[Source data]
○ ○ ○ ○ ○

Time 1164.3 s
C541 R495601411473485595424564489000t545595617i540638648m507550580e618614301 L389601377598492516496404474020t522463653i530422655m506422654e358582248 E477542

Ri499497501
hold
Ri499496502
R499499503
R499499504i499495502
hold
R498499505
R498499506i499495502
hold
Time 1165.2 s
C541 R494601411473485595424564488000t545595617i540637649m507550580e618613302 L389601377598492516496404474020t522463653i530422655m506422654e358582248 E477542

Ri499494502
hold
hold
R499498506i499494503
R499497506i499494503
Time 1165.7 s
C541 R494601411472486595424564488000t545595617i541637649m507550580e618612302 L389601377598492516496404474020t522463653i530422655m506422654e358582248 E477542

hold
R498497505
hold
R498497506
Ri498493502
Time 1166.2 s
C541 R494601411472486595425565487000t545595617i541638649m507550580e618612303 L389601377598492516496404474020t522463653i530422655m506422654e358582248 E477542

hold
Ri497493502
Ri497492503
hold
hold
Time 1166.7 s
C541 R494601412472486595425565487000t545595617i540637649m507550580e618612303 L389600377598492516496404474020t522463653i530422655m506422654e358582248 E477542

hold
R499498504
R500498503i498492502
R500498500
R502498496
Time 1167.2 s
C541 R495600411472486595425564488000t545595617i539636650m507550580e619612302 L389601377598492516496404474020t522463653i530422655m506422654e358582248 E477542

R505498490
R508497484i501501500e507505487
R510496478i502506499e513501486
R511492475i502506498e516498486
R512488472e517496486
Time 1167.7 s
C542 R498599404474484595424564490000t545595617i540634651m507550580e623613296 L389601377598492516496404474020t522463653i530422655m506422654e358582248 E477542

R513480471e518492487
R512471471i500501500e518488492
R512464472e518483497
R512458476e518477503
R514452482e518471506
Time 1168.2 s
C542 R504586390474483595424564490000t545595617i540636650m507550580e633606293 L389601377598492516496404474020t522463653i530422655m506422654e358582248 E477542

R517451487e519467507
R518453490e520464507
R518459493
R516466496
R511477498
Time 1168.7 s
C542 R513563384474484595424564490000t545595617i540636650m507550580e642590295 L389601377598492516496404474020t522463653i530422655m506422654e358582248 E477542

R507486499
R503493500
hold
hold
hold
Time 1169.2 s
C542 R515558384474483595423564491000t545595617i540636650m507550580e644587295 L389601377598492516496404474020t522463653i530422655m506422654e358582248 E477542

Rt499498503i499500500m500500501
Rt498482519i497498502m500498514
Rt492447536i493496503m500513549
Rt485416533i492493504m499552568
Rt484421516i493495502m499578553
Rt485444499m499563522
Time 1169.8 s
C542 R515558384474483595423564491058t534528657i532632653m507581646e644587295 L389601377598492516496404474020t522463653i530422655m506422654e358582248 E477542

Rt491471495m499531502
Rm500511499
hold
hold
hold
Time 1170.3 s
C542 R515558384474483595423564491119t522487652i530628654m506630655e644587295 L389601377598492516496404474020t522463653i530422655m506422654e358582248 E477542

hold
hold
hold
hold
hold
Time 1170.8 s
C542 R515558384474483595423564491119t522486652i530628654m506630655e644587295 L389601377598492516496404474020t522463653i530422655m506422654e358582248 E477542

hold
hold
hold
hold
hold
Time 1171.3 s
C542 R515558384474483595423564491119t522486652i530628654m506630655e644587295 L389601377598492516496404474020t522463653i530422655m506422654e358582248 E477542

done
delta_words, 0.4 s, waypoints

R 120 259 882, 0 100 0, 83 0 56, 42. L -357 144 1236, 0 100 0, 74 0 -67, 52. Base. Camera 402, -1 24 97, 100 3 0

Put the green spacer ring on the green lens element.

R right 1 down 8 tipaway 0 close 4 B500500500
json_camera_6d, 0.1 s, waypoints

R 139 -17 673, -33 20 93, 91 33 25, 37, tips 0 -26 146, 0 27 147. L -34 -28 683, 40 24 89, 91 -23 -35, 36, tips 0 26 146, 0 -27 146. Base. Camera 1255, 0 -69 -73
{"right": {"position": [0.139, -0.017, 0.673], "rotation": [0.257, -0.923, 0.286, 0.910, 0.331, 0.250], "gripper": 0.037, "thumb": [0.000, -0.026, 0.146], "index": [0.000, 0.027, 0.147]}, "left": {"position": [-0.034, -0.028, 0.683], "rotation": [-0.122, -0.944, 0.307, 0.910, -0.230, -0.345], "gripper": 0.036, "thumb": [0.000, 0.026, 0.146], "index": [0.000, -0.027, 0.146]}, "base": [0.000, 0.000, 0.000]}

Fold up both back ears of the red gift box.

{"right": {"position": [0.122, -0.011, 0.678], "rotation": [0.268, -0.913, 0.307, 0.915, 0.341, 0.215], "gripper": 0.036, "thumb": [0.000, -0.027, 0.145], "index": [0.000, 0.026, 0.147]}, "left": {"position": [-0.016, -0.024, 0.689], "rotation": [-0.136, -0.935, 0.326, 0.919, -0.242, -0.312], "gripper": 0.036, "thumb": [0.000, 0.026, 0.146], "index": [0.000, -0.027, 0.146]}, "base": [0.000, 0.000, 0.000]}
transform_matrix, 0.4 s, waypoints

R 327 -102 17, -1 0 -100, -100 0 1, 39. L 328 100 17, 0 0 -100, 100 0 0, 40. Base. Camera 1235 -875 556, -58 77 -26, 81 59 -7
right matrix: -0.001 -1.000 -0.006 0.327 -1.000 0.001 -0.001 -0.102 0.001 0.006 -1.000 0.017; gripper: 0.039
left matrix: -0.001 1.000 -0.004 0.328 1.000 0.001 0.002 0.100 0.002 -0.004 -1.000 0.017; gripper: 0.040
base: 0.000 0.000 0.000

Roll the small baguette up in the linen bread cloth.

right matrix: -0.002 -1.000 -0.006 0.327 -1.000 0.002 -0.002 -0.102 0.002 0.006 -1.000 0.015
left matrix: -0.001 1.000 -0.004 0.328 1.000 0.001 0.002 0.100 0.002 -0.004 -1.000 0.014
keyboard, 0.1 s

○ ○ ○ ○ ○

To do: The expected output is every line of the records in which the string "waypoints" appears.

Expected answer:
delta_words, 0.4 s, waypoints
json_camera_6d, 0.1 s, waypoints
transform_matrix, 0.4 s, waypoints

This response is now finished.